The book is organized into eight chapters with each covering approximately twenty years of history, beginning with the arrival of Vancouver Island Spar, Lumber and Saw Mill Company in Burrard Inlet in 1865 and ending with COVID 19 in 2020. Each chapter is characterized with a theme that helps to contextualize the numerous places, names, dates and events. Historic photographs are also plentiful and work well to supplement the text.

A shortcoming is a lack of reference maps. With the exception of a small-scale map of Vancouver circa 1886 that identifies early neighbourhoods and land holdings, the reader has little to help with locating geographical references, chiefly roads, that are used extensively in the book. For non-residents this results in a certain disconnect with the subject matter. The solution, of course, is to keep a city map handy, paper or online. Even better would be to supplement Becoming Vancouver with a historical atlas of Vancouver. Hayes (2005) and Macdonald (1992) would serve well in this regard.

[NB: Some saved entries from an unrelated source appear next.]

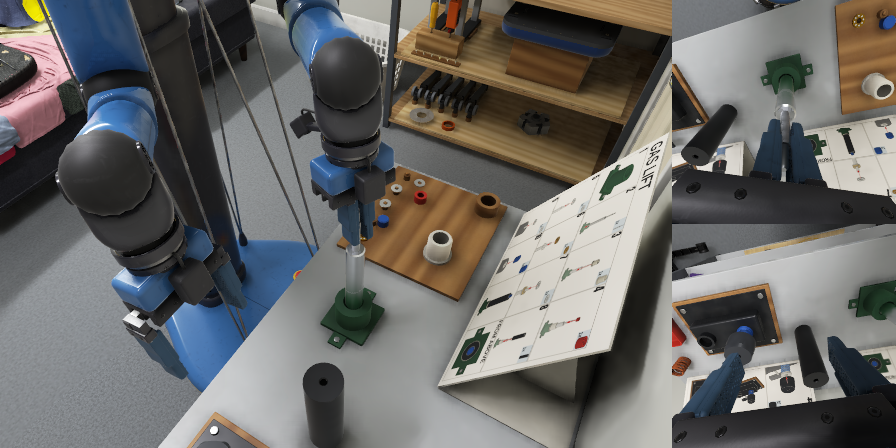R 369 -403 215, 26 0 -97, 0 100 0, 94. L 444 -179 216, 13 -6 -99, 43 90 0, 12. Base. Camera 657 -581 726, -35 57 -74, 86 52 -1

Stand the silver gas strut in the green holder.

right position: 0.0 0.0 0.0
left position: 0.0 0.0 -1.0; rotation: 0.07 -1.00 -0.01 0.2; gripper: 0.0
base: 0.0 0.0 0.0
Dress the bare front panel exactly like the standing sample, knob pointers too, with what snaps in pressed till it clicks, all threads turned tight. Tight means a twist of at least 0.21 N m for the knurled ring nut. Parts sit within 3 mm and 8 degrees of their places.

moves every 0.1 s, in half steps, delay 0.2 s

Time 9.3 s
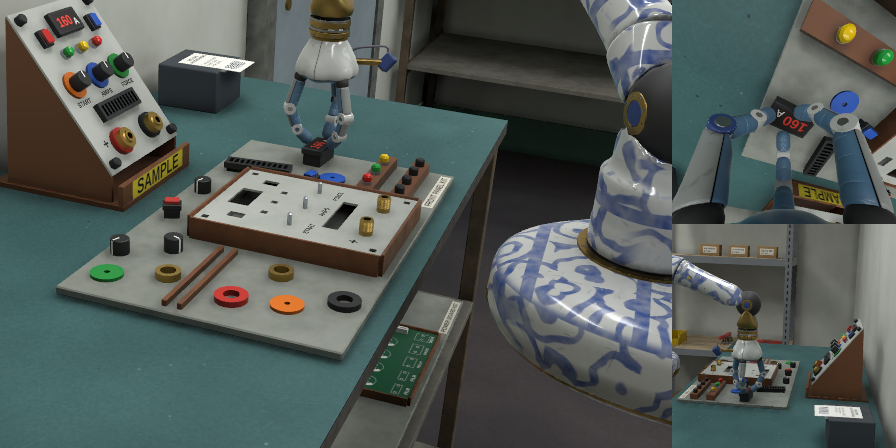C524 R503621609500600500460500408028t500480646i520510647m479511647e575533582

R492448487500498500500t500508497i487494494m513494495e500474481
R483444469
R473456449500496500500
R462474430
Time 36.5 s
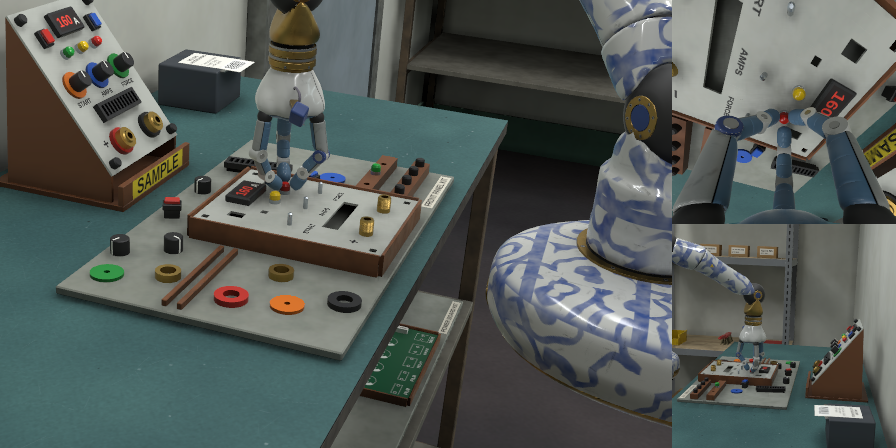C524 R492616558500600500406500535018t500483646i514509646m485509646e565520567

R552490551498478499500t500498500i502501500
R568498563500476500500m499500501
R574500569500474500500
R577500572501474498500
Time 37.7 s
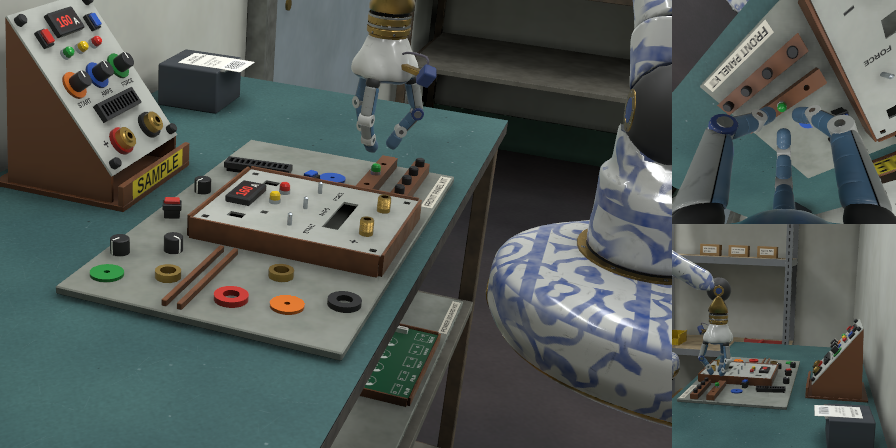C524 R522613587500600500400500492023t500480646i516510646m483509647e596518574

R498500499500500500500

Ultimately, Becoming Vancouver tells a compelling story that draws on a wealth of archival, academic and popular resource material. As a deep dive into the psyche of the city, it could just as well be titled “understanding” Vancouver.

 

REFERENCES

Hayes, Derek. 2005. Historical Atlas of Vancouver and the Lower Fraser Valley. Vancouver: Douglas and McIntyre.

Macdonald, Bruce. 1992. Vancouver: A Visual History. Vancouver: Talon Books

Publication Information

Francis, Daniel. Becoming Vancouver: A History. Madeira Park, BC: Harbour Publishing, 2021. 272 pp. $36.95 paper.